Elisa allora sorrise… in modo strano. Poi se ne andò, i suoi tacchi risuonando nel silenzio. Cosa avesse detto a Federico, Caterina non lo seppe mai. Ma quando il giorno dopo arrivò al noce, li vide insieme.
Loro, vicini. Lei, con il respiro gelido, si girò e scappò via. Le lacrime la soffocavano, il cuore le esplodeva in petto.
Una settimana dopo, un vicino — Niccolò — la chiese in moglie. Quieto, discreto, la guardava sempre come se fosse un miracolo.
— Manda i parenti, Nico — disse con orgoglio, stringendo il dolore dentro di sé. — Prima che cambi idea.
Elisa venne a cercarla. In lacrime, supplicava:
— Non è successo niente tra me e Federico. Caterina, fermati…
— Hai avuto quello che volevi. E non sarai felice. Come me. Ora vattene. Per sempre.
Il matrimonio fu come il funerale di un sogno. I genitori erano agitati, ma Niccolò… Niccolò da quel giorno fece di tutto perché non avesse rimpianti.
Lui cucinava, lavava, si alzava di notte per i bambini. Tutti i vicini lo sapevano: mani d’oro, cuore gentile. Ma… amarlo, Caterina non ci riuscì mai. Lo rispettava, ma senza passione.

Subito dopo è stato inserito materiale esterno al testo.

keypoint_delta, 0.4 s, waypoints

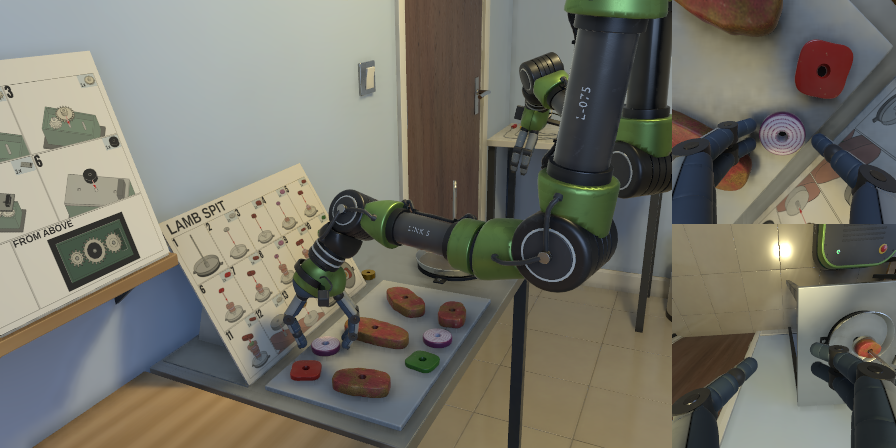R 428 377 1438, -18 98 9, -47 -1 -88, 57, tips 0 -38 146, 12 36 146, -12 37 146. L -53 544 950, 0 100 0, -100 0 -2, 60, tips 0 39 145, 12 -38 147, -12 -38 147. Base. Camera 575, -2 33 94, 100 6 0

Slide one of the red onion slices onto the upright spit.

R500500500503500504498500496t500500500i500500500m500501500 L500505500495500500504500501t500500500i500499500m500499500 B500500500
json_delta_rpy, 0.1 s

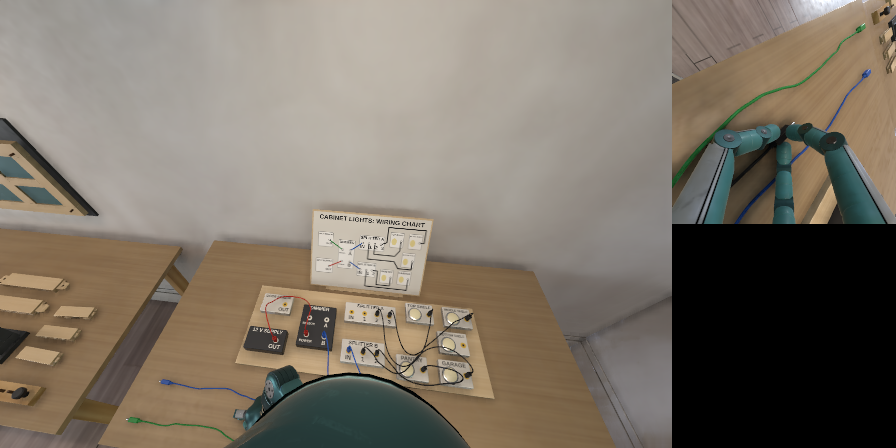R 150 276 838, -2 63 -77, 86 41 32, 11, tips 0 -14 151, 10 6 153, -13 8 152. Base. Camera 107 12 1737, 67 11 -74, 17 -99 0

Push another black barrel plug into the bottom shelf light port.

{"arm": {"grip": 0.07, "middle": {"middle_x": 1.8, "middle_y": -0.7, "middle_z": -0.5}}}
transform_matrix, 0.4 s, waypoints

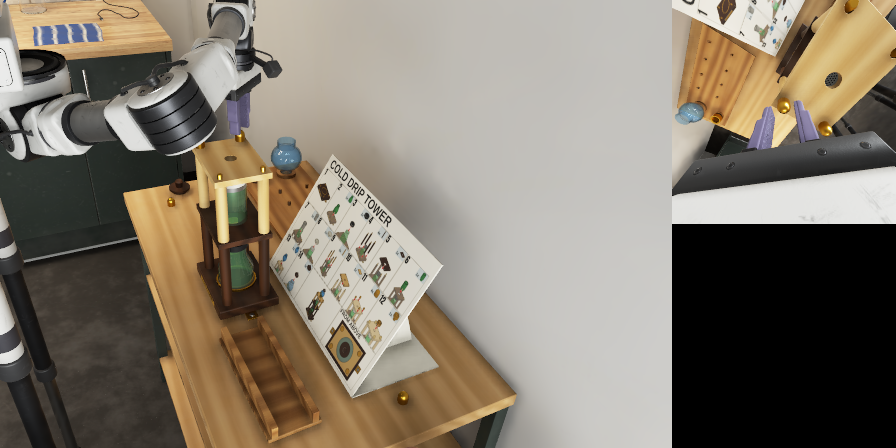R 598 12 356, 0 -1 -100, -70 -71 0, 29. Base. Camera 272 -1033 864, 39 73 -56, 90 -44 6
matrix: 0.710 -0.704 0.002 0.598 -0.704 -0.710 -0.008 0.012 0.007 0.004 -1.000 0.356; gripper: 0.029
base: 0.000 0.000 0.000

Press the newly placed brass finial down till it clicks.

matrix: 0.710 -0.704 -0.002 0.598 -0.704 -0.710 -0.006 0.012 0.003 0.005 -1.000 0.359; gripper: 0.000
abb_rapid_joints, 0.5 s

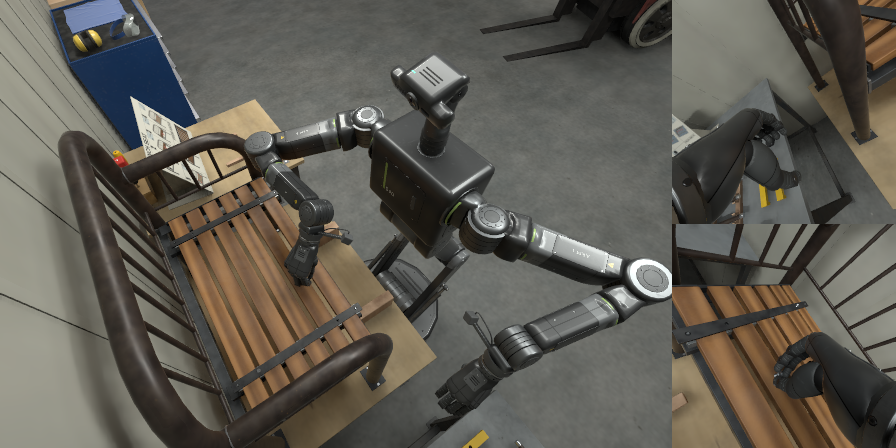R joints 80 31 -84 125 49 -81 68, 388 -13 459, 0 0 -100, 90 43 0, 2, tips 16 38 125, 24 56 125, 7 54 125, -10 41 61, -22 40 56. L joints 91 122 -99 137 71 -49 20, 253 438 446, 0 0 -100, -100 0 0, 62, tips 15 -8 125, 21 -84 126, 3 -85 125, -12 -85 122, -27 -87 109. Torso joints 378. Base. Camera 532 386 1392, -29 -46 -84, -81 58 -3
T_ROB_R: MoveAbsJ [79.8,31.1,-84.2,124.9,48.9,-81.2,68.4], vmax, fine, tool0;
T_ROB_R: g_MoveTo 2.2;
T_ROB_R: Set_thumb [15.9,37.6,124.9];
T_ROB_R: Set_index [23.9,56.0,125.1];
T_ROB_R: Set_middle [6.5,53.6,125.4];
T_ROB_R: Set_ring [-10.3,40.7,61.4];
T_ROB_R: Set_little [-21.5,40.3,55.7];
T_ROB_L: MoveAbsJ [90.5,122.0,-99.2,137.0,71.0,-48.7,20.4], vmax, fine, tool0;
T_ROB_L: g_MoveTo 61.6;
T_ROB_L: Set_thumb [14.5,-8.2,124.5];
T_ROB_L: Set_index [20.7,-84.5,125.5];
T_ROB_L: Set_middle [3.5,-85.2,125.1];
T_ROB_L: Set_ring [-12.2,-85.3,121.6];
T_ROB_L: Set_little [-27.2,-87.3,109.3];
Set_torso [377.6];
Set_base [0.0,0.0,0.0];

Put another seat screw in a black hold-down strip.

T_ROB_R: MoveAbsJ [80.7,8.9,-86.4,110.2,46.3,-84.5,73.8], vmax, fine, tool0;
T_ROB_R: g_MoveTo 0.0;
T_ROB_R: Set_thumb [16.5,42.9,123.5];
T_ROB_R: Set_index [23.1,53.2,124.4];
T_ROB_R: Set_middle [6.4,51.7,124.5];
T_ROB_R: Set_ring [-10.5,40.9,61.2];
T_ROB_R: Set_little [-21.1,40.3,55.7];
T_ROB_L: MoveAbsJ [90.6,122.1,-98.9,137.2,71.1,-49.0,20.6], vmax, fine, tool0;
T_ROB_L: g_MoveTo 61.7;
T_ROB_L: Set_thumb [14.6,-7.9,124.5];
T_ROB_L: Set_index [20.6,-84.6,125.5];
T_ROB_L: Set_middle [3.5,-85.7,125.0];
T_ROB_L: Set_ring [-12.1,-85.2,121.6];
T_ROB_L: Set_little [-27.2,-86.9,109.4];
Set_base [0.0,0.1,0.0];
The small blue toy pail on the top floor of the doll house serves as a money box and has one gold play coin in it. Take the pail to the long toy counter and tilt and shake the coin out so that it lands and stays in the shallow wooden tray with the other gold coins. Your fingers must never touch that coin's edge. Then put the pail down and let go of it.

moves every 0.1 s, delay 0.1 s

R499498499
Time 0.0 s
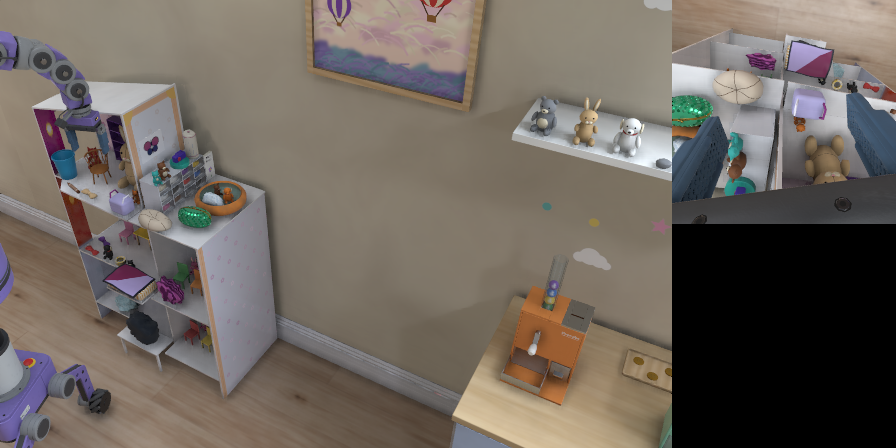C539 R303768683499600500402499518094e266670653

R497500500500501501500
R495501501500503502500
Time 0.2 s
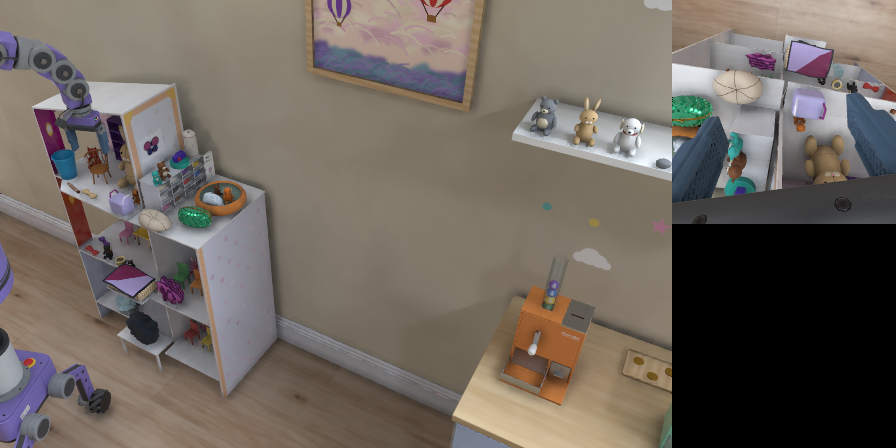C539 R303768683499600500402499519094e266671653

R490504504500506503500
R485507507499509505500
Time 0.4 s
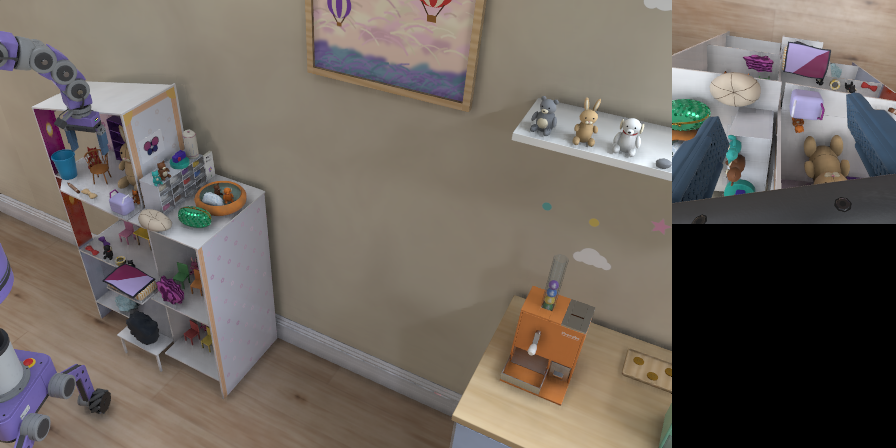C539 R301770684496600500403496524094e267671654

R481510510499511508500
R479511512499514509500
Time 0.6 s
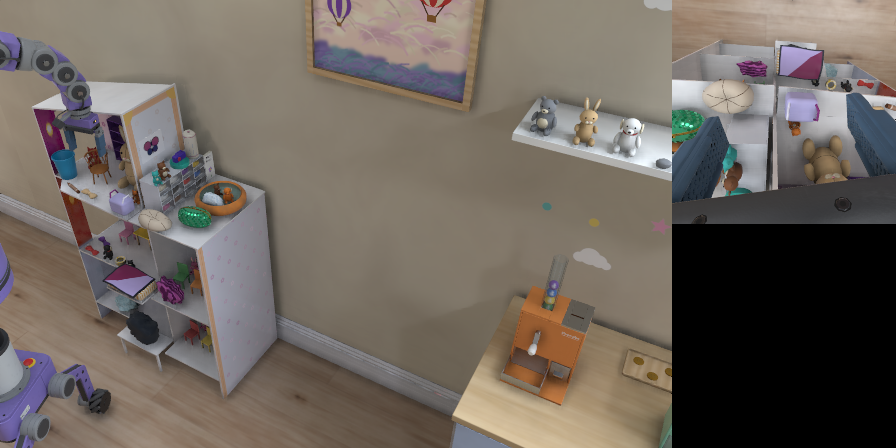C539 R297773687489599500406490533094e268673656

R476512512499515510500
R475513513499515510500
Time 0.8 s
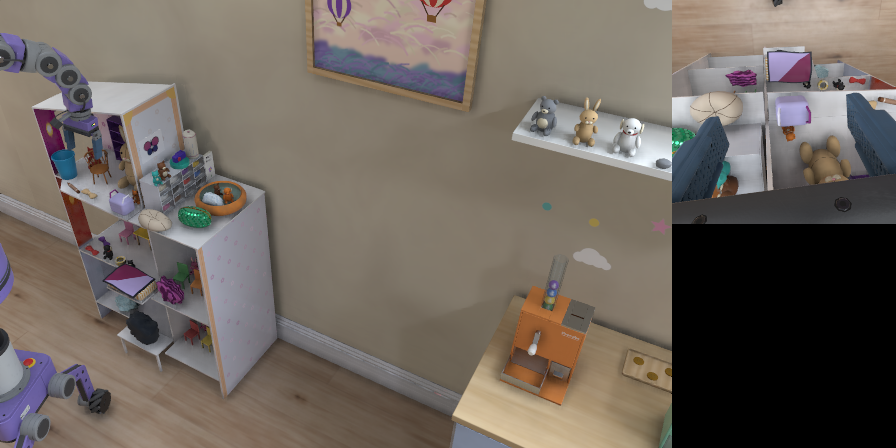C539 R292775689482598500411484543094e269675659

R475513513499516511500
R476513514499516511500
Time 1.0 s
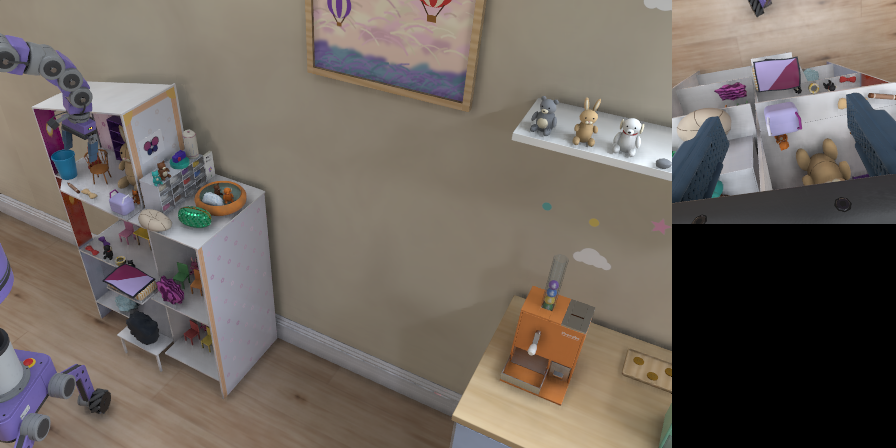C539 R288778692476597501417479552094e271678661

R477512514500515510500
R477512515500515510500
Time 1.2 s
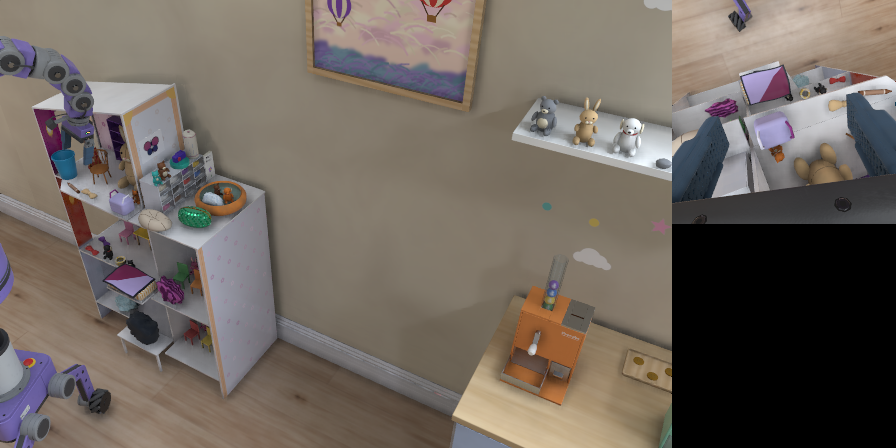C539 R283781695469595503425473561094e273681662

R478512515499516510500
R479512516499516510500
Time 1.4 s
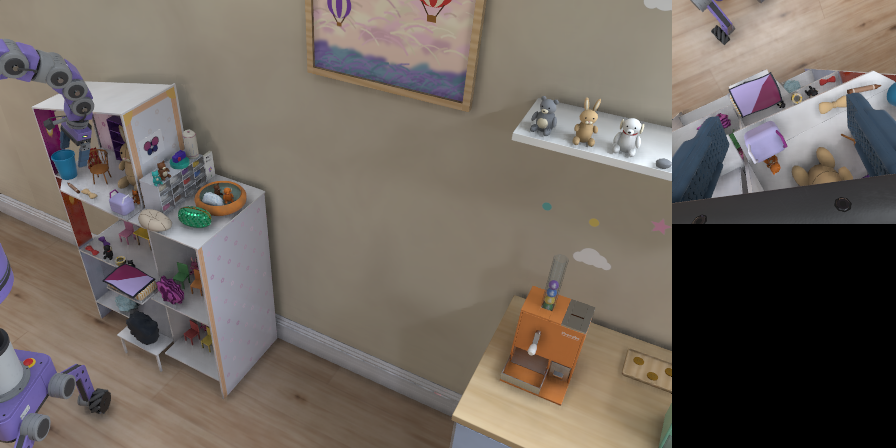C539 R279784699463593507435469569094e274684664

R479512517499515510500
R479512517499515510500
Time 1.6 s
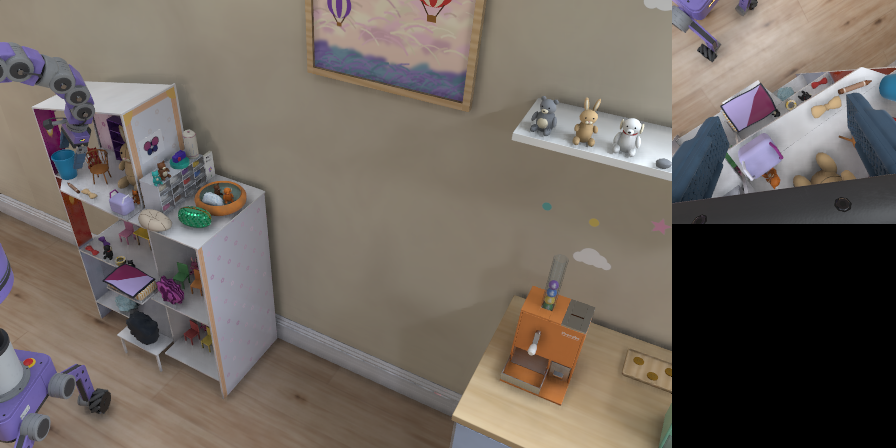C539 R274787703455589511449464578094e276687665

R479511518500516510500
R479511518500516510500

Elisa sposò Federico. Lui però… non restò. Partì subito dopo le nozze. Diceva per costruire una casa. Non voleva vivere con i genitori né in casa della moglie. In realtà — scappava. Scappava da lei. Prima a Firenze, poi a Napoli — pur di stare lontano.
Da Firenze arrivò la notizia: Federico era morto in un crollo nella foresta. Un tronco lo aveva schiacciato.
Lo seppellirono tutti insieme. Caterina non andò. Non voleva mostrare il suo dolore. Ma quella sera andò da sola — sulla tomba fresca. Stette in piedi, pregò. Senza sapere per cosa. Pianse soltanto — piano, a lungo, come se per tutto quel tempo avesse trattenuto il respiro.
E all’improvviso — una mano sulla spalla. Si voltò. Elisa. Vestita di nero. Si guardarono senza parlare. Poi si allontanarono, senza una parola.
Passarono molti anni. Elisa morì. Caterina ora andava spesso al cimitero. Lì — il marito, i genitori… e quella tomba. Due fianco a fianco.
Se ne prendeva cura. Puliva le lapidi. Strappava le erbacce. E un giorno — incontrò di nuovo Elisa. Come un fantasma, nell’ombra.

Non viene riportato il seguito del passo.